9th United States Minister to France
- In office November 17, 1811 – December 26, 1812
- President: James Madison
- Preceded by: John Armstrong Jr.
- Succeeded by: William H. Crawford

Personal details
- Born: March 24, 1754 Redding, Connecticut Colony
- Died: December 26, 1812 (aged 58) Żarnowiec, Duchy of Warsaw
- Education: Yale University
- Occupation: Poet; businessman; diplomat; politician;

= Joel Barlow =

American poet, diplomat, politician and businessman (1754–1812)

Joel Barlow (March 24, 1754 – December 26, 1812) was an American poet, diplomat, and politician. In politics, he supported the French Revolution and was an ardent Jeffersonian republican.

He worked as an agent for American speculator William Duer to set up the Scioto Company in Paris in 1788, and to sell worthless deeds to land in the Northwest Territory which it did not own. Scholars believe that he did not know the transactions were fraudulent. He stayed in Paris, becoming involved in the French Revolution. He was elected to the Assembly and given French citizenship in 1792.

In his own time, Barlow was known especially for the epic poem The Columbiad, a later version of the Vision of Columbus (1807), though modern readers rank The Hasty-Pudding (1793) more highly.

As American consul at Algiers, he helped draft the Treaty of Tripoli in 1796, to end the attacks of Barbary pirates of North Africa city states. He also served as U.S. minister to France from 1811 to his death on December 26, 1812, in Żarnowiec, Poland.

==Early life and education==
Barlow was born in Redding, Fairfield County, Connecticut. He briefly attended Dartmouth College before he graduated from Yale College in 1778, where he was a member of Brothers in Unity, along with Noah Webster, who was a good friend at the time. In 1778, he published an anti-slavery poem entitled "The Prospect of Peace".

== Career ==

Coat of Arms of Joel Barlow

Barlow was an ardent patriot in the American Revolution. He was engaged in the Battle of Long Island and served as a chaplain for the 4th Massachusetts Brigade from September 1780 until the close of the Revolutionary War.
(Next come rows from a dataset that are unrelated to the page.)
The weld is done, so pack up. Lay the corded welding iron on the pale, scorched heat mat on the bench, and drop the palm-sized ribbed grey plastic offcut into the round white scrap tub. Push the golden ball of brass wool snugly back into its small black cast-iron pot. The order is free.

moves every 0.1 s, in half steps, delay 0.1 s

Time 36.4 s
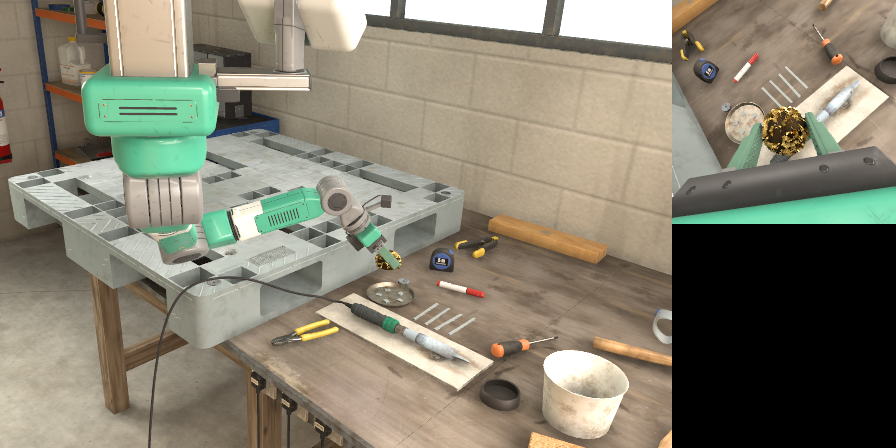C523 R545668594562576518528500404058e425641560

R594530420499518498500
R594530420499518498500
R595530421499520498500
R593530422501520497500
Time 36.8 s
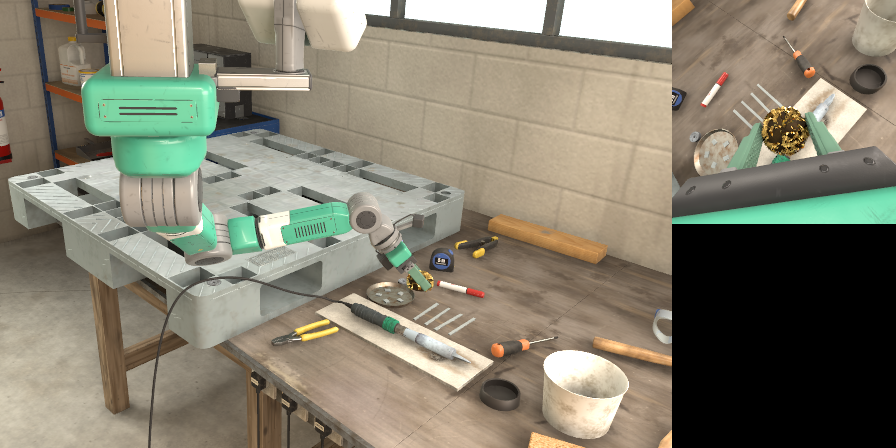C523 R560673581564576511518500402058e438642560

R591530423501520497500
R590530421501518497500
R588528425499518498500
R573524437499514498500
He was an original member of the Society of the Cincinnati in the State of Massachusetts (and Connecticut). He was a Mason and he became a good friend to Thomas Paine. In 1809, Barlow was elected as a member of the American Philosophical Society in Philadelphia.
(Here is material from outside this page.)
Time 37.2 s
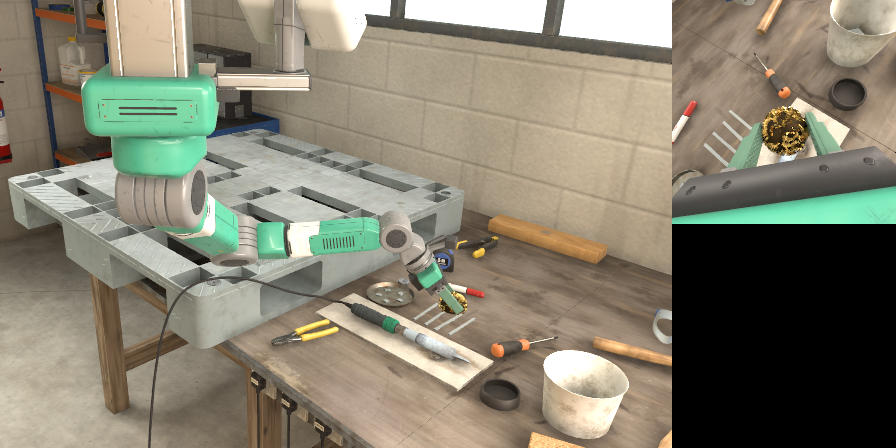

In 1783, Barlow moved to Hartford, Connecticut. In July 1784, he established a weekly paper called American Mercury, with which he was connected for a year. After "reading the law" in an established office, in 1786 he was admitted to the bar. In Hartford, Barlow became a member of a group of young writers including Lemuel Hopkins, David Humphreys, and John Trumbull, known in American literary history as the "Hartford Wits". He contributed to The Anarchiad, a series of satirico-political papers. In 1787, he published a long and ambitious poem, The Vision of Columbus, which gave him a considerable literary reputation and was once much read.

=== Land speculator ===
In 1788, he went to France as the agent of Colonel William Duer and the Scioto Land Company, which had been registered in Paris the year before. He was to sell lands in part of the newly organized Northwest Territory (this section is now in Ohio), and recruit immigrants for new settlements. He seems to have been ignorant of the fraudulent character of the company, which did not hold title to the lands it sold and failed disastrously in 1790. He had previously recruited a group of French to emigrate to America. Known as the French 500, most of them were among the founders of Gallipolis, Ohio, the second-oldest European-American city founded in the new Northwest Territory.
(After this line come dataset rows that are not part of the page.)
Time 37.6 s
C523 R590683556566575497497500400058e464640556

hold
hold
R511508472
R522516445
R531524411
=== French politics and citizenship ===
In Paris, Barlow became a liberal in religion and an advanced republican in politics. He believed that "American civilization was world civilization", and was enthusiastic about the cause of world republicanism. He became involved with the French Revolution, going so far as to be elected to the French Assembly, and being granted French citizenship in 1792. Although he dedicated his "Vision of Columbus" to Louis XVI, he joined royal opponents in calling for the execution of the king. Barlow helped Thomas Paine publish the first part of The Age of Reason while Paine was imprisoned during The Reign of Terror in France.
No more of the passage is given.